You can’t get over there anymore without breaking some laws.  The railroad police will arrest you for trespass if they catch you trying to cross the RR bridge.  Last I heard, Ted Turner owns the ranch the mesa is on.  He has riders out there who’ll haul you off for trespass if the RR police don’t get you.

A few cows graze up there and Ted Turner can’t have people up there bothering them by poking around among the pockmarked hideyholes and artillery placements.  A lot of men on both sides died so Ted Turner could keep the right to keep you off his holdings and bothering his cows.

If you sighted across the top of that monument across the end of the mesa and drew a tight bead you’d be looking at a mushroom cloud about 50 miles away when they fired off the first atomic bomb in 1945.

But by 1945 the government and scientists all finally realized the place wasn’t worth anyone getting excited about, getting legs shot off or dying for.  By that time they knew it wasn’t worth anything except for blowing up with an atomic bomb.   You can’t go over there, either, for what that’s worth.

Pretty big hunk of granite for such a little event.  But nobody much winds around those desert roads to look at it.

I used to have a pretty nice cannon ball that came off that battlefield.  Wonder what ever became of it.  Hope I didn’t scare any of Ted’s cows or stir up any future atomic bomb attacks on the place by the US Government.

Old Jules

 

Roll Me Up and Smoke Me When I Die

http://www.teapotparty.org/

If I believed in representative democracy I think I might be tempted by this, even though I don’t smoke dope.

 

There’s something refreshing about seeing someone injecting some humor into all the scowling.  This modern religion of self-important in-your-face sneering between opposing political illusions and conflicting certainties about ‘What this country needs‘ and who’s most worthy of hatred and purple scorn ought to get boring for those doing it.  For the good of their souls, maybe.  Or, failing that, just as a means of demonstrating a human brain resides inside the human skull.

ABOUT WILLIE NELSON’S TEAPOT PARTY

  • Willie Nelson was busted in Texas for possessing marijuana on Nov. 26, 2010. Following the arrest, Willie founded the Teapot Party, declaring: “Tax it, regulate it and legalize it!

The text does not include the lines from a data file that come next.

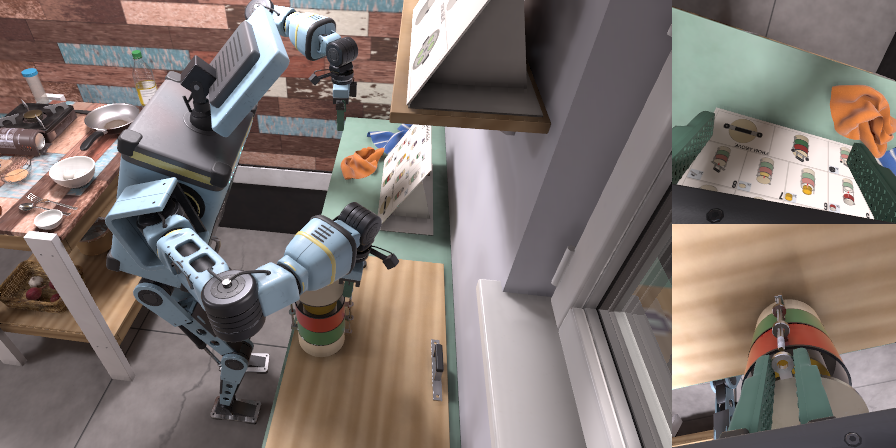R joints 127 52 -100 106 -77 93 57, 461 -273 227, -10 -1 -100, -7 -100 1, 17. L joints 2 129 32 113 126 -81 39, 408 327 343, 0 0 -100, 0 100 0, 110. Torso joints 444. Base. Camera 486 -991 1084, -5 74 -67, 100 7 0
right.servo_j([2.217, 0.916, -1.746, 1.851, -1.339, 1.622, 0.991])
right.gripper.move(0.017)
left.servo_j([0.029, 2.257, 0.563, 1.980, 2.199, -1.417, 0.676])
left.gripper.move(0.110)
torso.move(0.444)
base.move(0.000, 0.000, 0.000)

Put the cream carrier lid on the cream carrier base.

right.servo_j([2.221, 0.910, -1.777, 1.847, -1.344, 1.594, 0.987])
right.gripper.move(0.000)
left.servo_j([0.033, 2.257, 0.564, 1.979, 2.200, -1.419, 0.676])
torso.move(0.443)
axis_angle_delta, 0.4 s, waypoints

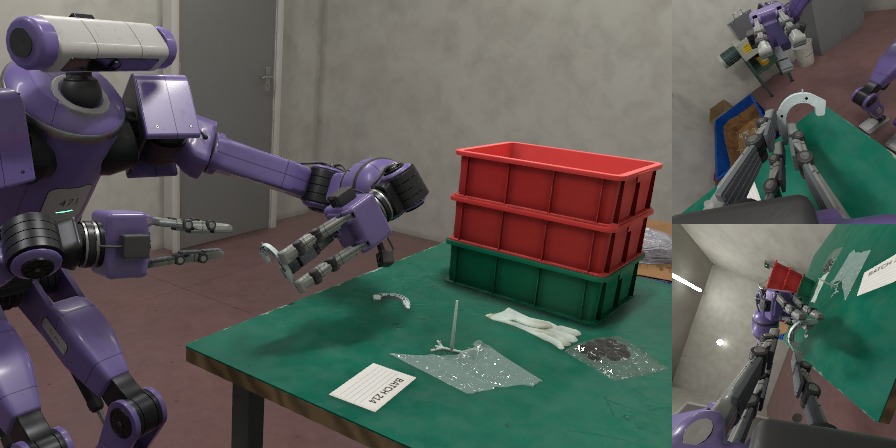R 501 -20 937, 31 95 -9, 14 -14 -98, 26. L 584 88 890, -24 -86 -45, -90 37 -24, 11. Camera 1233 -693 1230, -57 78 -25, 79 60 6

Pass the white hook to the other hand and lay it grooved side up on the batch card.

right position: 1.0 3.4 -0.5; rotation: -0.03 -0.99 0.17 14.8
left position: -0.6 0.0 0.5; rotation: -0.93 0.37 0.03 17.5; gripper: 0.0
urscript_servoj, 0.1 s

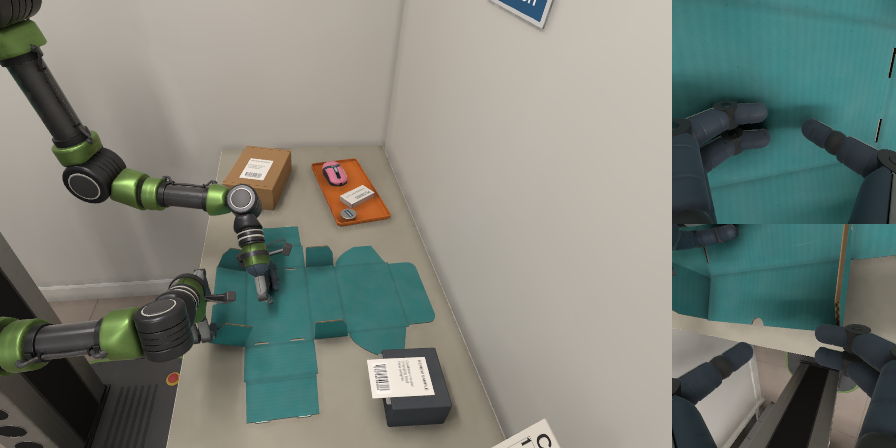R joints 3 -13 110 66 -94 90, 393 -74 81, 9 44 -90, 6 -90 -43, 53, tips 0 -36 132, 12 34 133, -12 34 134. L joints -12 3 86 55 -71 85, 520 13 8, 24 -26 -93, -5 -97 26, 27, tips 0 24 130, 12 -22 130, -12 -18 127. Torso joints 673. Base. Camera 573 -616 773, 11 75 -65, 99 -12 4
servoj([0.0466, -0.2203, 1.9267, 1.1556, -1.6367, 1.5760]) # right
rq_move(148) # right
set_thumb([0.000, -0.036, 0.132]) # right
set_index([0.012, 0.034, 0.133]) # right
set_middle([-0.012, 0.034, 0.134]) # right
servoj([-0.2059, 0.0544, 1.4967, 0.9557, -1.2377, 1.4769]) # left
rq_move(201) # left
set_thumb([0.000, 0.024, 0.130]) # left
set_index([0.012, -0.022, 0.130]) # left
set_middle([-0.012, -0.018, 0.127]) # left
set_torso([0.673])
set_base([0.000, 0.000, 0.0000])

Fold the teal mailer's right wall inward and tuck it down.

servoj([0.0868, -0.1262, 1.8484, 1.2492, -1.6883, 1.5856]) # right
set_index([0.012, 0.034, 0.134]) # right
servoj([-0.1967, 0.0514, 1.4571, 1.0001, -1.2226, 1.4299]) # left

Stop the border wars over drugs. Why should the drug lords make all the money? Thousands of lives will be saved.” Since then, Willie clarified the focus of the party. “The purpose of the Teapot Party is to vote in people who believe the way we do,” he stated, “and vote out the ones who don’t.” With that in mind, we’ve embarked on a campaign to find candidates to support in upcoming elections. So far we’ve made four endorsement and there will be many more to come. We encourage Teapot Party supporters to use this site to their advantage. Learn who we’re supporting, read the latest blogs, find out what’s happening in the marijuana-reform community, order free stickers, buy Teapot Party merchandise, keep up with our Facebook and Twitter feeds and upcoming events, such as rallies and meetups. With your support, we can make a difference by ending cannabis prohibition in our lifetimes. Please send donations to the candidates of your choice. Then go out and “vote in people who believe the way we do and vote out the ones who don’t,” just like Willie says.

I suppose old Willie still believes in representative democracy.  I’ll try to forgive him being stupid by believing something I don’t.  I’ll reciprocate by being stupid enough not to start smoking dope again.  Too damned much trouble. 

I’m trying to remember when it was I figured that out.    Sometime a long time ago, but before too much later, I think it was.  I had the High Roller already, but I don’t think I had the gray John B. Stetson yet.